There are several variations on what happens next, but one claims Thomas was drunk in his favorite inn and was sitting on his favorite old oak chair when officers came to arrest him. Before they took him away, he blankly uttered, may death come to anyone who dares to sit on my chair. Some very choice last words indeed. His lifeless body was exhibited on the gibbet or stoop that stood at the crossroads where the inn was, which would later inspire its name change. The villagers didn't think much of it at first, but then slowly they realized that some who chose to sit on the chair didn't live for much longer. One of the most dramatic stories from 1894, concerned a chimney sweep.

While drinking at the inn, he opted to sit in Busby's chair and was discovered dead the next morning. Soon later, an apprentice dared a coworker to tempt the curse of the chair. I'm sure he immediately regretted it, as the coworker died soon after. Furthermore, many of the young soldiers who sat in the chair before heading off to fight in World War II never returned. Only in the 1970s, after a delivery driver sat in the chair and died in a car accident a few hours later, then the landlord decided to end the 300-year-old curse by donating the chair to the Thirsk Museum.

Today, there are pins on the wall that are forever reserved for Thomas Busby and are way out of reach of anyone who may try to perch on it. It's worth noting that there have never been any official documents relating the victims sitting in the chair with their deaths. It's almost entirely rumour. Furthermore, a furniture specialist believes that the chair in the museum was created in 1840, 138 years after Thomas Busby was executed, based on the design and wood used. So the only sure way to find out if the Busby stoop chair is cursed is to sit on it. Unsurprisingly, no scientist has dared to attempt. Ulinity with a toxic mask.

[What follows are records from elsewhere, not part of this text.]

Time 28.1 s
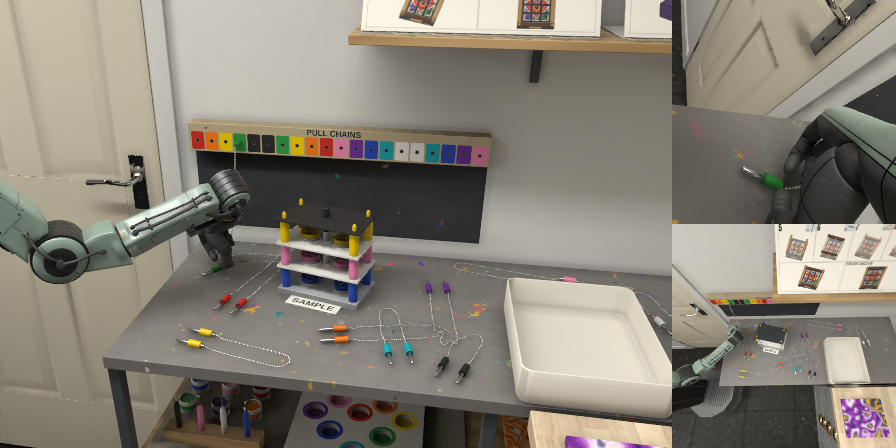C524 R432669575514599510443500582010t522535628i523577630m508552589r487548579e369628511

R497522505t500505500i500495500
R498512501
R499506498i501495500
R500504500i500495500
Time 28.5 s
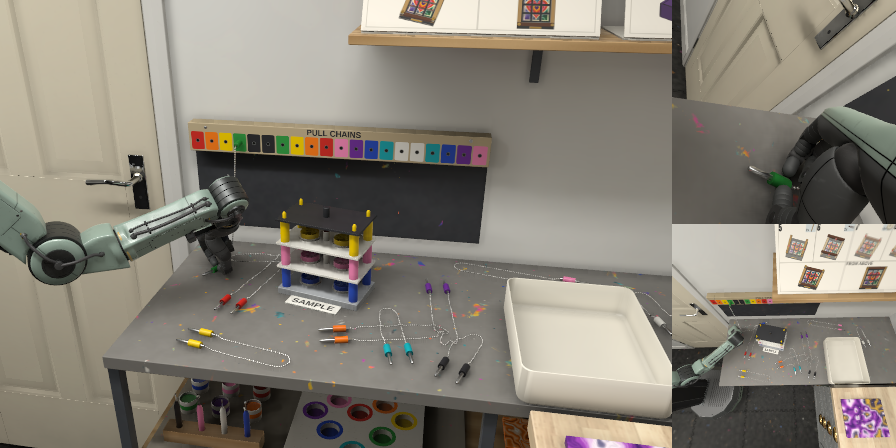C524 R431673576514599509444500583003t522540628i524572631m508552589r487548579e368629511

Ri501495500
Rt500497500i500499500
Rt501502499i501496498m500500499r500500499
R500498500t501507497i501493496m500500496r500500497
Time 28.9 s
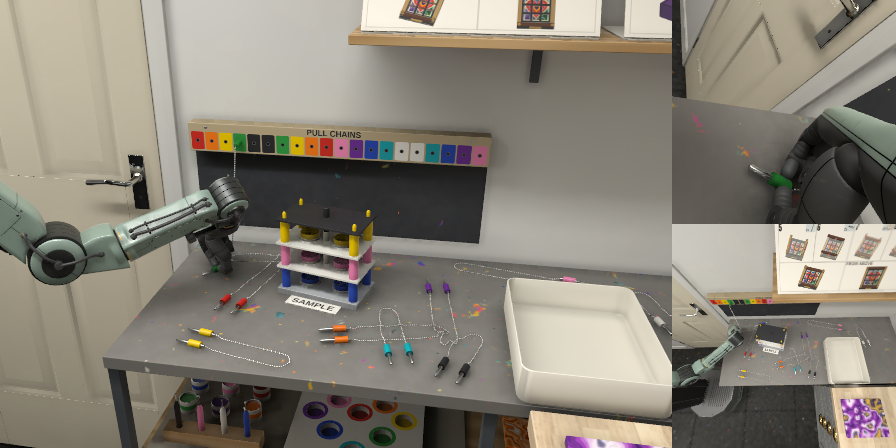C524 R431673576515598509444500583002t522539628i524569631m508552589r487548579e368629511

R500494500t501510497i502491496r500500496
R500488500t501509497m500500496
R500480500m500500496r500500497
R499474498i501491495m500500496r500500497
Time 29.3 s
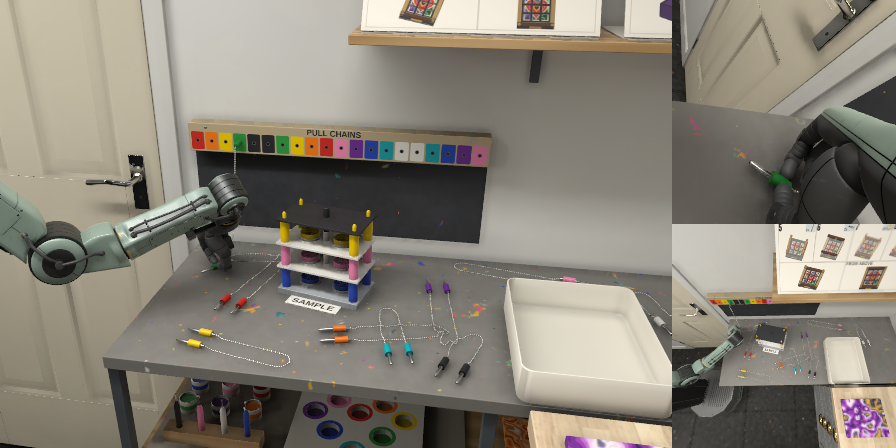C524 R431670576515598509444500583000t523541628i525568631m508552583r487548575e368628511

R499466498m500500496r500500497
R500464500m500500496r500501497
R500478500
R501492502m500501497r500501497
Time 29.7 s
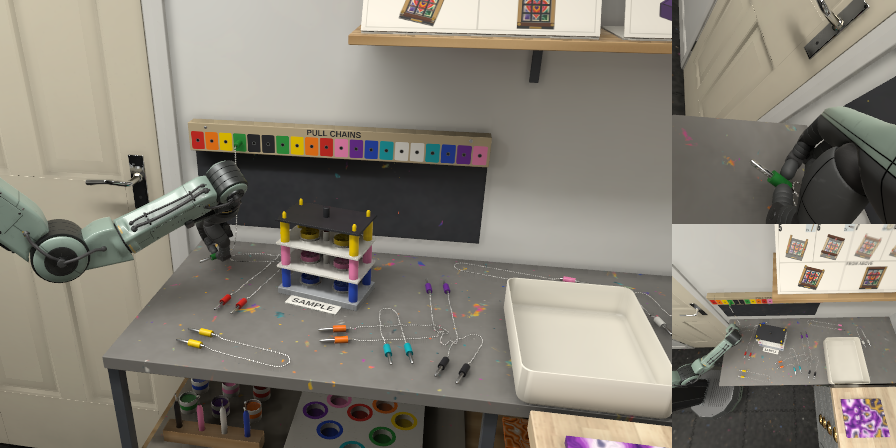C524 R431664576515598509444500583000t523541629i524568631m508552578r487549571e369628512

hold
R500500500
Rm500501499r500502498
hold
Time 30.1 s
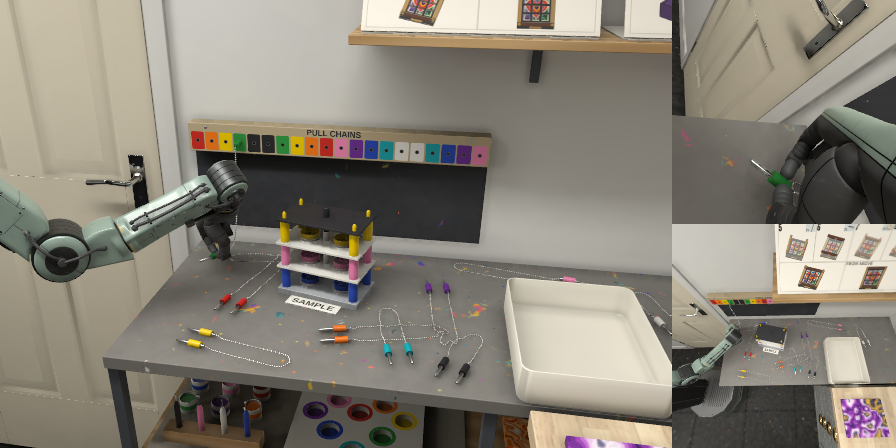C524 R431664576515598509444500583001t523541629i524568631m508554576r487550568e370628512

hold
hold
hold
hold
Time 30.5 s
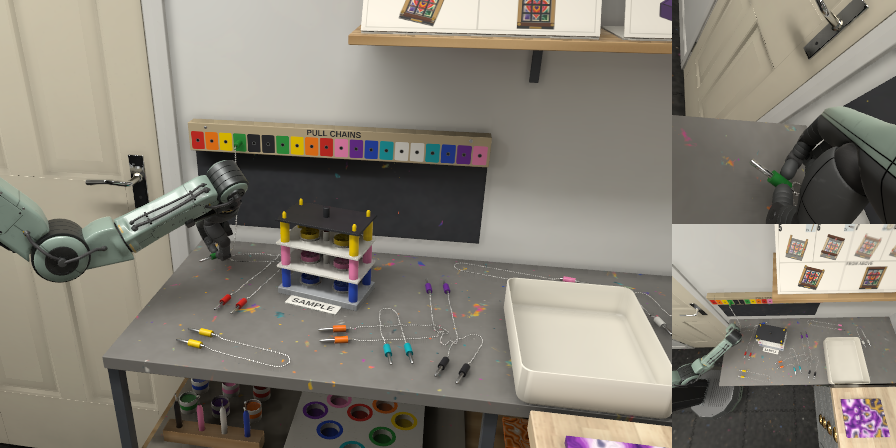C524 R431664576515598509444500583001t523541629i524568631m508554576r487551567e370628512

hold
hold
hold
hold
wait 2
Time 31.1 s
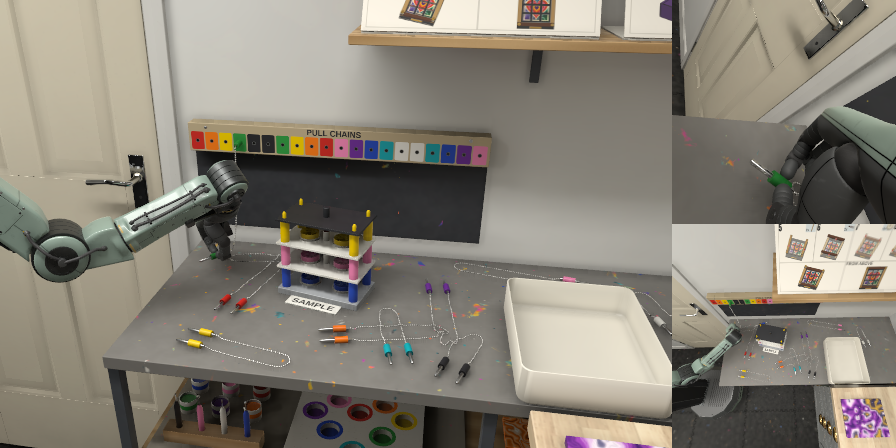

Have you heard the expression "turn that frown upside down?" Noh masks, on the other hand, literally do that in Japan. A Noh mask is a traditional wooden mask used in Japanese theatre that is carefully carved to depict either a smiling or frowning face depending on the angle from which the mask is viewed. When you wear the mask and tilt your head downward, it appears more pleased or relieved. However, if you tilt the mask upwards, you will appear dejected or sorrowful.

So, whence did such a heinous curse originate? It could be related to how wearing a mask impacts one's behaviour because being anonymous mentally enables people to do things they would not normally do. Being nameless, however, is not the same as being a possessed husk of a human. Regardless, these masks are ten times scarier than the ones we're all used to wearing.